Throughout the Cold War, the Soviets’ distributed the “Protocols” and other antisemitic texts throughout the Palestinian territories — the pamphlet is still popular in the Arab world — to support another wildly successful information warfare operation: the weaponization of Palestinian nationalism.

This campaign primarily served foreign policy aims. By identifying Israel as an imperial power occupying lands to which Jews had no natural claim, the Soviets ensured that the Third World stayed allied with the Soviets and against Israel and America, Moscow’s superpower rival. Palestinian terrorism, in this view, wasn’t indiscriminate violence against Israeli civilians. Rather, it was part of a righteous struggle for freedom against the most rapacious of the world’s imperial powers, the Jewish state.

According to Ion Pacepa, chief of Romania’s foreign intelligence service and reputedly one of Yasser Arafat’s handlers: “‘Imperial-Zionism’ was a modern adaptation of the ‘Protocols of the Elders of Zion’ and long a favorite tool of Russian intelligence to foment ethnic hatred. The KGB always regarded antisemitism plus anti-imperialism as a rich source of anti-Americanism.”

What we’re seeing in America’s right-wing podcast sphere today is a hybrid form of these two separate but related Moscow-born currents — “Protocols”-inspired antisemitism and Soviet-engineered anti-Zionism.

For instance, when Tucker Carlson alleges that the joint U.S.-Israel military campaign against Iran was started by Chabad for the purpose of rebuilding the Temple in Jerusalem, he’s drawing on antisemitic conceits formalized by the “Protocols” — Jews use their secret power to force others to abandon or undermine their own interests in order to advance Jewish interests. When Carlson says that Israel is conducting a purposeful genocide in Gaza to wipe out Palestinian existence, he is sourcing Moscow’s Cold War campaign to label the Jewish state as a singularly destructive force keen on destabilizing the globe.

It was Carlson who first introduced Alexander Dugin to a broad American audience with a 2024 interview in Russia. Dugin is a Russian philosopher sometimes referred to as “Putin’s brain” — but given his social media status probably better understood as “TikTok Rasputin.” His regular posts on social media platforms prophesying the impending doom of the West have captured the demoralized imaginations of American youth convinced that their birthright has been spent on sustaining foreign powers, namely Israel.

Alexander Dugin (L) is interviewed by Tucker Carlson.

Dugin doesn’t traffic explicitly in antisemitic conceits but rather alludes to the “Protocols” when he claims what’s responsible for the suffering of young Americans is Western liberalism — i.e., the camouflage, according to the “Protocols,” the Jews hid behind to destabilize Russia. The answer to Western malaise, according to Dugin, is to embrace the Russian Orthodox Church, a traditional petri dish of antisemitism, and promote “multipolarity” — the foreign policy thesis holding that America must share power with its adversaries, China and Russia.

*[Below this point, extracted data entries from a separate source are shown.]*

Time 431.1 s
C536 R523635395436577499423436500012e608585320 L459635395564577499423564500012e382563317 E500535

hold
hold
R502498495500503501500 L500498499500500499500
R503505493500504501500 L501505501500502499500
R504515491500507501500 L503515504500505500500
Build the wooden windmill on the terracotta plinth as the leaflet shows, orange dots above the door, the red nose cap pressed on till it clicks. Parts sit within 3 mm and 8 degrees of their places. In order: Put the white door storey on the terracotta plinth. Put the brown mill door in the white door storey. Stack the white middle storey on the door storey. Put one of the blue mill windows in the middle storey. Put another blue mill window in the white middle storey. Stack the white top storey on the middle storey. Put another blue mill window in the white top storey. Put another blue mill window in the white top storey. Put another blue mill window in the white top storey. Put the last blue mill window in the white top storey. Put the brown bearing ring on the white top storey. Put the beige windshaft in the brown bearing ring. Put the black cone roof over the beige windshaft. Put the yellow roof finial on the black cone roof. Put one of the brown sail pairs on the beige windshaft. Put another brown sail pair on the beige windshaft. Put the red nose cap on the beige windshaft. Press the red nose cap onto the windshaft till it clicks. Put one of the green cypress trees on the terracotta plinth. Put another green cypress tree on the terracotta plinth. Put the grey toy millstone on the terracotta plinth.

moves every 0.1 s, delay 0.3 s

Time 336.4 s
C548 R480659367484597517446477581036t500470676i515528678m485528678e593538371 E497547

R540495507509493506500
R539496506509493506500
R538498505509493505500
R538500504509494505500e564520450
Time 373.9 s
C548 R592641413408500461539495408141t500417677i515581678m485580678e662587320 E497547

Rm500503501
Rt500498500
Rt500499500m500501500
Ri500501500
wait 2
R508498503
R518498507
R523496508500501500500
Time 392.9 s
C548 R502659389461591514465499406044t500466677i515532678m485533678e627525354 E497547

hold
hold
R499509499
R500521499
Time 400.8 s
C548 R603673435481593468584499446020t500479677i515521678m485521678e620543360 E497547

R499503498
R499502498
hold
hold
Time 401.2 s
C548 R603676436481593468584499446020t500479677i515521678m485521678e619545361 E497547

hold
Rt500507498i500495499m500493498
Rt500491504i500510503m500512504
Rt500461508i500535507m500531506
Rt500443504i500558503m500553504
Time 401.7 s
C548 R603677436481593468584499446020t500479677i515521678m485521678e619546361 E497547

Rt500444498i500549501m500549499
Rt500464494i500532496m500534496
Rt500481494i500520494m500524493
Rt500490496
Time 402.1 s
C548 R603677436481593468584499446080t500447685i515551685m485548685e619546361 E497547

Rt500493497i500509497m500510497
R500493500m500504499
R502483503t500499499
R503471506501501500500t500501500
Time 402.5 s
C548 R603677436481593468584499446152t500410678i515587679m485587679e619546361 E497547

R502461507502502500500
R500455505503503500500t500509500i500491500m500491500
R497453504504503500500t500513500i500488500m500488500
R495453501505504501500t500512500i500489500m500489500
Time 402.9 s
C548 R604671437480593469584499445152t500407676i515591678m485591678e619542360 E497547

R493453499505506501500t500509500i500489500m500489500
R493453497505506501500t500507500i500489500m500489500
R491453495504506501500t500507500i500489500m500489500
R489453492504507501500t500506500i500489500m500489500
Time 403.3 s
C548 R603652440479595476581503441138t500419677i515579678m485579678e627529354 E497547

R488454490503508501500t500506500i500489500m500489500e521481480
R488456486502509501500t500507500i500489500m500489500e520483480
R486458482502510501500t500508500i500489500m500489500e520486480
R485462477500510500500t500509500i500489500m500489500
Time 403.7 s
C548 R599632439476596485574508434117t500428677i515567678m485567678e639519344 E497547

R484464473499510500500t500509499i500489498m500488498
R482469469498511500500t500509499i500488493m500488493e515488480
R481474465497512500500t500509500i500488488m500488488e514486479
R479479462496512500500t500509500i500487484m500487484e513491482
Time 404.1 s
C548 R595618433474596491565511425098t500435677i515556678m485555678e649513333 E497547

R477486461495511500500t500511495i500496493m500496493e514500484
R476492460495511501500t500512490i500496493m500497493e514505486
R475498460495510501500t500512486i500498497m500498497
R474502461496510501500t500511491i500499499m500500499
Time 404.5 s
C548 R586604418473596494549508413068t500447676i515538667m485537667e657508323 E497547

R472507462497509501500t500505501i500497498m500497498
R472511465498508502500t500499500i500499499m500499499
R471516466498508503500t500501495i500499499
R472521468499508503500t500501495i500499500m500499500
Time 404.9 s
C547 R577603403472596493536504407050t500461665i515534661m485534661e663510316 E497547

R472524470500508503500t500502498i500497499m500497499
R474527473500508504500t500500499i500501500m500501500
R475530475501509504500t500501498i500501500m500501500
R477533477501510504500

In other words, Dugin’s campaign is specifically designed to get Americans to turn against their own country. To accelerate that goal, Dugin and the Russians promote the podcast antisemites — Carlson, Owens, Jones and the rest — as an instrument to sow division and destabilize America through the same political warfare tactics they’ve mastered over the last century.

What makes it especially disturbing isn’t just that this digitally turbo-charged campaign of antisemitism reaches a global audience with an immediacy that 19th-century Russian spy services could have only dreamed of. No, the bigger concern is that the Russians are gambling that at long last they’ll succeed in using antisemitism to set their rival America on fire.